President Trump leaves the Oval office to announce tariffs on what he called “day of liberation” on April 2, 2025.
Yair Reiner sells kitchen utensils: a splash protector for the kitchen of the stove called Frywall.
But when President Trump imposed 145% tariffs on Chinese products, Reiner knew that his Brooklyn business was In trouble.
“When the rates were at 145%, it seemed that some had their boot in the neck of my business, and I could not get any oxygen,” he said. “I didn’t know what my next movement was going to be.”
Reiner manufactures the splashes guard in China. So when Trump Those rates dropped to 30% Last week, Reiner, the CEO of Gowanus Kitchen Lab, said he felt relief, but only some.
“The boot is still there,” he said. “The pressure level has decreased, but I am certainly not breathing well and it is very difficult to find out what my next steps will be.”
Before Trump’s commercial war, Reiner says he was paying tariffs of about 3% or 4% to bring his splashes guards to the country, so 30% is not low for him at any time.
But here is a sign of how notable Trump rates changes have their legs: they have made 30% feel like something or relief.

The table that shows tariffs that President Trump imposed on April 2, 2025, were exhibited in the White House. Trump stopped the tariffs a week later.
This is part of a tariff pattern
This pattern has been repeatedly developed with Trump’s chaotic tariff policy: first suggests a high number, just to reduce or sacrifice exemptions.
April 2, for example, Trump Announced tariffs In almost all countries, some of them prohibitively high. A week later, Trump Removed many of those ratesestablishing a rate or 10% in goods in most countries.
But the final result was still a broad tariff that did not exist before the Trump Tok office.
Marcus Noland, Director of Studies of the Peterson Institute of International Economics, attracts cervical whip in a historical perspective.
“With the so -called ‘Liberation Day’ tariffs, it led us to catastrophic levels,” says Noland. “And now with these cuts, he has brought us back to approximately where they were in 1940.”
Currently, the average effective rate in the US is almost 18%, the highest level since 1934, according to the Yale Budget Laboratory. That represents an acute peak of the last two decades, when the figure had one leg in the low digits.
Despite that, Noland believes that Trump’s tariff changes have successful reformulated tariffs for investors.
“Markets seem to believe that things have returned to normal, but they are not,” said Noland. “The rates are now much higher than when Trump assumed the position.”

A container ship is docked in the port of Los Angeles on May 6, 2025. The port saw a significant fall in the expected load ships after President Trump imposed tariffs pronounced to Chinese imports.
Trump has been doing this all his career
In the business world, this tendency to prevent the numbers in a negotiation again, something called anchor effect is.
“In many negotiations, it opens high to anchor the party at the end of the range, or open, depending on whether the purchase or sale of whether the sale of if it is,” said Richard Shell, professor at the Wharton Business School of the University of Pennsylvania.
“Then, when you enter with a more reasonable sacrifice, that is still very favorable for you, there is a psychological relief that is established.”
Shell has studied Trump’s commercial career and said his tariff changes seem like a classic Trump movement. But he said Trump’s intention is not clear.
“It is not clear if the president is doing this on purpose or if he is doing it because he throws his fishing cane, his fishing line, and see whether or not the problem causes and if he causes and again the problems.

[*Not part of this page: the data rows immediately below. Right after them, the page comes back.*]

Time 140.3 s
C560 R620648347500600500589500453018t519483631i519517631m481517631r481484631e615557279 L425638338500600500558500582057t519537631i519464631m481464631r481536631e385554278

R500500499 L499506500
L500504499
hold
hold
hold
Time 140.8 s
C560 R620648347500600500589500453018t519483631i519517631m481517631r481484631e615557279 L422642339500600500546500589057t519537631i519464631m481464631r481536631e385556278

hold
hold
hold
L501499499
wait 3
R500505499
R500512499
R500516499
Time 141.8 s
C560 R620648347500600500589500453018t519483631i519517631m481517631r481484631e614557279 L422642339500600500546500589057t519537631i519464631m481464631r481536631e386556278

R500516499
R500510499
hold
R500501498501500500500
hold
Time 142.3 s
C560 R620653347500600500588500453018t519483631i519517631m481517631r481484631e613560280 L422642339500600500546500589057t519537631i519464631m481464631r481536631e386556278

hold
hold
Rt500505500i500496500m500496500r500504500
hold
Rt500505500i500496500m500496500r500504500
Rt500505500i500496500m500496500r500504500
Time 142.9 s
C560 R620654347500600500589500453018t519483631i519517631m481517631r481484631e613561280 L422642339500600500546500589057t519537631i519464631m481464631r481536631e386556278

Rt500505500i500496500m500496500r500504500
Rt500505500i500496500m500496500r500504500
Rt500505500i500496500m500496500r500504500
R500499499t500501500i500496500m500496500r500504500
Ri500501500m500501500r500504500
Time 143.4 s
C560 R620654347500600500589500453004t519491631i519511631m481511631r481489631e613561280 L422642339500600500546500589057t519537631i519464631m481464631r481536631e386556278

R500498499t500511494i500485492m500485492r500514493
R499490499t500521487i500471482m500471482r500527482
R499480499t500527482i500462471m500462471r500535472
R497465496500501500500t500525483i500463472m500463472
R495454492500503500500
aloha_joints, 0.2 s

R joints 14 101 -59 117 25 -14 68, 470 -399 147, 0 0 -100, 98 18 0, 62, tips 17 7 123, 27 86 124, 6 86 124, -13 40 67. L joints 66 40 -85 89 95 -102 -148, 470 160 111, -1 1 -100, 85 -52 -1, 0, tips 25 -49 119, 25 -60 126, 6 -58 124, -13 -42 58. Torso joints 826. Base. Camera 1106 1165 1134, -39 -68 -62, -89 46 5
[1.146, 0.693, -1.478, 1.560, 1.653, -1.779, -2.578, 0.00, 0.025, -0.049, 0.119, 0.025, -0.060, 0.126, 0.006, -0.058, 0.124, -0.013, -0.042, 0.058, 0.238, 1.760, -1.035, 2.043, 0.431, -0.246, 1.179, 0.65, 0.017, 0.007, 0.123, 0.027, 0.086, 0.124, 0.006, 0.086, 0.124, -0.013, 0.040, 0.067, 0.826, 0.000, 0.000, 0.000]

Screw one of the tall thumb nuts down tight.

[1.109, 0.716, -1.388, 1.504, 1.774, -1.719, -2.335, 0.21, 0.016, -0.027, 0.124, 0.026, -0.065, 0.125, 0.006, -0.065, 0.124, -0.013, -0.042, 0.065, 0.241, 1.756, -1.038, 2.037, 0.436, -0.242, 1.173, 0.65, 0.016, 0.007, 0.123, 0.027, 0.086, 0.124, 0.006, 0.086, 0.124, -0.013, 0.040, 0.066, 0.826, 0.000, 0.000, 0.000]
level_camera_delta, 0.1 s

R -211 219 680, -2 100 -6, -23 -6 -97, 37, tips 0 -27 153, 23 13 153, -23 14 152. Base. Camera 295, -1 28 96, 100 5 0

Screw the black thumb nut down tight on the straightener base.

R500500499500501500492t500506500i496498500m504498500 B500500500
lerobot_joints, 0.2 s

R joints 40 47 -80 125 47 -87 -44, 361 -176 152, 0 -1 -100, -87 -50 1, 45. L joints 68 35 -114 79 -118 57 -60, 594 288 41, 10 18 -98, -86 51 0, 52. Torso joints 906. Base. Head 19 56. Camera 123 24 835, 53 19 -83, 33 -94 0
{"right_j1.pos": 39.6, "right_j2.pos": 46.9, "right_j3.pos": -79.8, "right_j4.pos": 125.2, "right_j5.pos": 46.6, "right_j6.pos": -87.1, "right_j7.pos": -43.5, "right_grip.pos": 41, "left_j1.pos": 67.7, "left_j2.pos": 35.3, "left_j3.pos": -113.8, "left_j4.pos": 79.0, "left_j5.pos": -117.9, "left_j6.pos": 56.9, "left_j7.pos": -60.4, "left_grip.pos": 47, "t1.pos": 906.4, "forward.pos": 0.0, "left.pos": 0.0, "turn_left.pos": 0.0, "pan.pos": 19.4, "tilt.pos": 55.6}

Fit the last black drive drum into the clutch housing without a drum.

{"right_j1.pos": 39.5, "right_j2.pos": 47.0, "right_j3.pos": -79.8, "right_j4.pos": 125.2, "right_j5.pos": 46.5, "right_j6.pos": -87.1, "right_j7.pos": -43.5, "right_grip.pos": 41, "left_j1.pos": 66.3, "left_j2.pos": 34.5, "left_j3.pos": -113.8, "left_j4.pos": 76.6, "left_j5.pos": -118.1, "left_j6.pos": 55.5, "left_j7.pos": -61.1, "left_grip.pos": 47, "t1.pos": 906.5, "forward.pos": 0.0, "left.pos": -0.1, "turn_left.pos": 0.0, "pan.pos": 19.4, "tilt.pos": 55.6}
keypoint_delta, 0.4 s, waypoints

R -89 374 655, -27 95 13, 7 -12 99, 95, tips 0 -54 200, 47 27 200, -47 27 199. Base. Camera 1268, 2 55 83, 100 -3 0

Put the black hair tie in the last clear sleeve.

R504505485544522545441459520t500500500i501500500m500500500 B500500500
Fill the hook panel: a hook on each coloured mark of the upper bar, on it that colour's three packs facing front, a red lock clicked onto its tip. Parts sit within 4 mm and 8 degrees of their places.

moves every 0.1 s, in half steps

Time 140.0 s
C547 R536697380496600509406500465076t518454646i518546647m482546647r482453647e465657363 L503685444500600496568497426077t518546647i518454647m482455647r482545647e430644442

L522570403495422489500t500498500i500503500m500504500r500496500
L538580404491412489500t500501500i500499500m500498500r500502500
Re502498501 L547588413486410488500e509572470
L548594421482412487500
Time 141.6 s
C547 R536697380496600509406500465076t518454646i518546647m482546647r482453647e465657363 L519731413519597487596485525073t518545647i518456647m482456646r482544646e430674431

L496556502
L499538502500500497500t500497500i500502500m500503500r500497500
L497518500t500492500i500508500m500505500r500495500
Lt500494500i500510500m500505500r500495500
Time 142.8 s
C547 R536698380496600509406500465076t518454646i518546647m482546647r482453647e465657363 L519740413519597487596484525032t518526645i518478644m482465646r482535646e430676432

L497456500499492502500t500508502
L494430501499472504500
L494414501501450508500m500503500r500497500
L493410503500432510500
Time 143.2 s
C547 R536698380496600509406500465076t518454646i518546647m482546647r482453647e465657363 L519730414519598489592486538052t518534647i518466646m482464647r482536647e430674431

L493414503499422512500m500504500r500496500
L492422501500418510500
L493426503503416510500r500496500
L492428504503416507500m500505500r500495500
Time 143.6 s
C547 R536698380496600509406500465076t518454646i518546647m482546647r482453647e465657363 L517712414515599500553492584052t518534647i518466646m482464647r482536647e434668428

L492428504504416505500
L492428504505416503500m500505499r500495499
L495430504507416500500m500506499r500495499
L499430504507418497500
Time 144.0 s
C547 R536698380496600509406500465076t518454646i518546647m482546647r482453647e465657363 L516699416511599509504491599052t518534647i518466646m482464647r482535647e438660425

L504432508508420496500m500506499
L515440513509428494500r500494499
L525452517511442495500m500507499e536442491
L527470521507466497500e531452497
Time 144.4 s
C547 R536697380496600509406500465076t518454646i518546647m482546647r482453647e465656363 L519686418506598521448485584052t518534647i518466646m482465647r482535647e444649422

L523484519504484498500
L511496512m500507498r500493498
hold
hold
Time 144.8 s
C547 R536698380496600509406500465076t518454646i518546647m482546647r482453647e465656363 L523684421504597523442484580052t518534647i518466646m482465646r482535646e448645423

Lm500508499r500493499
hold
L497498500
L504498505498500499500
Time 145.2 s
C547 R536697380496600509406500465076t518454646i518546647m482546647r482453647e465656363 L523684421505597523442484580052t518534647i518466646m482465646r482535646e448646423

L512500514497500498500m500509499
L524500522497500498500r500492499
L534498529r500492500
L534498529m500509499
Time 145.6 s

President Trump leaves the White House on May 12, 2025.
But uncertainty has caused its own problems
And all that change creates problems, namely uncertainty, said Scott Lincicome, vice president of the General Economy of the Cato Libertarian Institute.
“If you simply do not know what the rate rate will be within 10 days from now on, it is quite impossible for you to invest, for example, in a new factory in the United States, or for you to accommodate and a long -term contract with a foreigner”, Lincic. “Lincic.
Trump has justified his tariffs in saying that they will create long -term profits, in the form of more manufacturing in the United States..
Reiner, the splashes guard manufacturer in Brooklyn, does not necessarily agree with that goal.
“I could see the logic of that,” he said. “What gets in the way is that I think they earn long -term hinges in long -term planning, and I can’t do it.”
Trump has said that China’s rates would only last 90 days. The United States and China could reach a longer term agreement before that … but if not, that means that the rate rate could change again on the road.